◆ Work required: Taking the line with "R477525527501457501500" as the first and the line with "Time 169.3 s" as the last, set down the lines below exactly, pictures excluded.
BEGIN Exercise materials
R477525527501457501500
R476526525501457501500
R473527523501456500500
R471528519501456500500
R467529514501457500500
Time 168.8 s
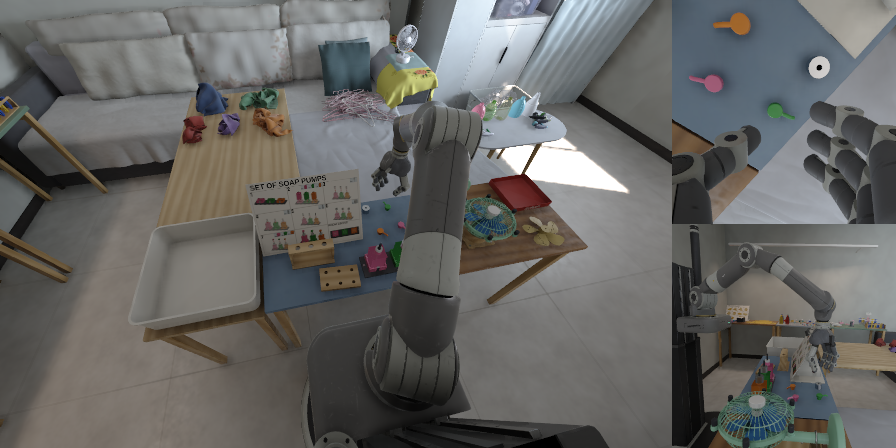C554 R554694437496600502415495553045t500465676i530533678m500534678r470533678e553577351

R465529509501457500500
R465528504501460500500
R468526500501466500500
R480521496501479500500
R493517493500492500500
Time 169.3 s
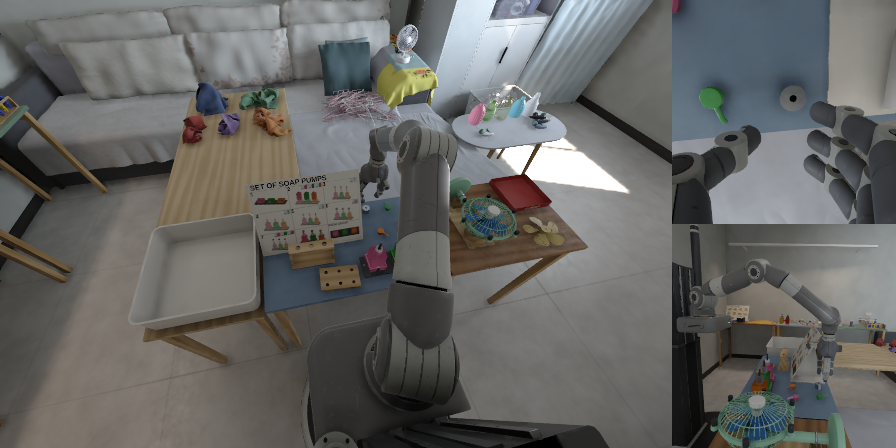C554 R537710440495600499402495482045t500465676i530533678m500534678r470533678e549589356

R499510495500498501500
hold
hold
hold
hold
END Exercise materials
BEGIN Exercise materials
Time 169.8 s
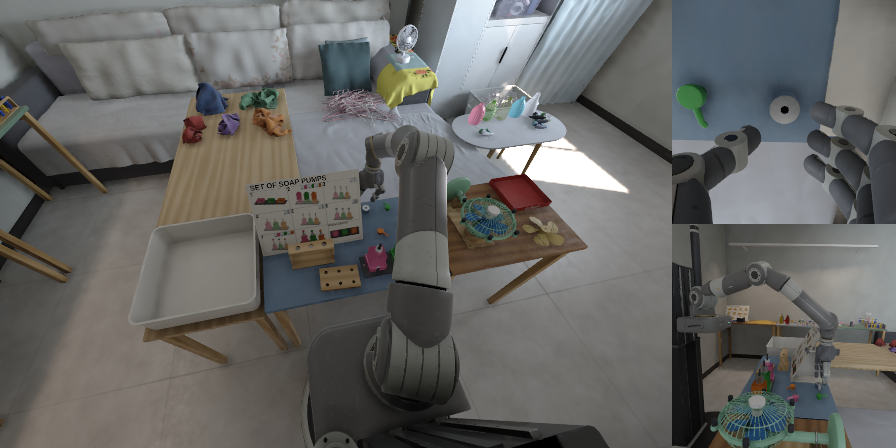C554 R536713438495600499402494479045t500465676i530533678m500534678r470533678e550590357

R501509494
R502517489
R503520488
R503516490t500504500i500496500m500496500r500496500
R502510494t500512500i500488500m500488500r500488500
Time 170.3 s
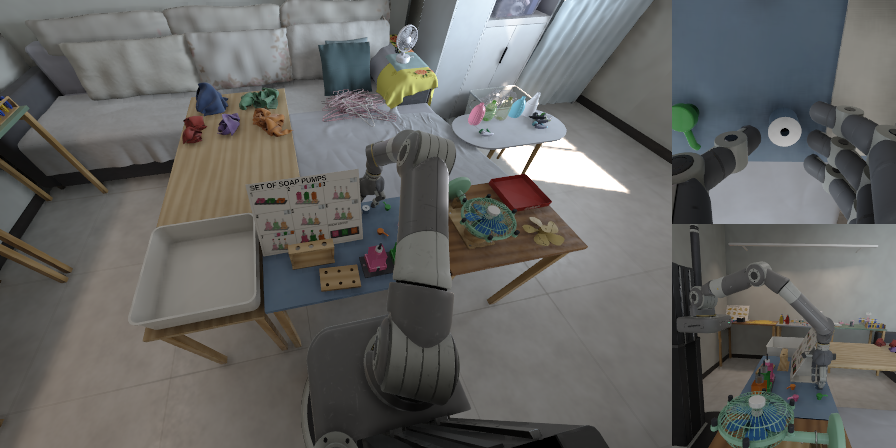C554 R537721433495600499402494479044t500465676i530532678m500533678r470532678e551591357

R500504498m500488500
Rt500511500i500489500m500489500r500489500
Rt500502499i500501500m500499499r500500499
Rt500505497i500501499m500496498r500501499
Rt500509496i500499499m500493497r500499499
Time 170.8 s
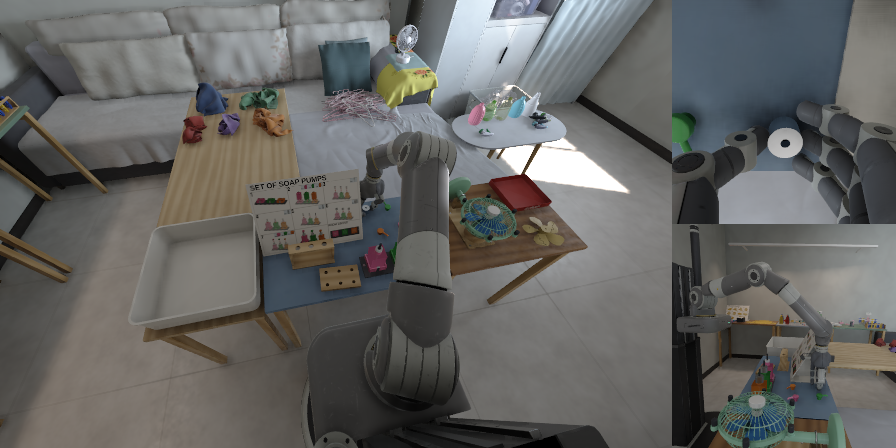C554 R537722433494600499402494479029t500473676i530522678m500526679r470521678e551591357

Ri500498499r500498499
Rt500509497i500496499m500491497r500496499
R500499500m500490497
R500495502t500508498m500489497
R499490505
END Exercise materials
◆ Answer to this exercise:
R477525527501457501500
R476526525501457501500
R473527523501456500500
R471528519501456500500
R467529514501457500500
Time 168.8 s
C554 R554694437496600502415495553045t500465676i530533678m500534678r470533678e553577351

R465529509501457500500
R465528504501460500500
R468526500501466500500
R480521496501479500500
R493517493500492500500
Time 169.3 s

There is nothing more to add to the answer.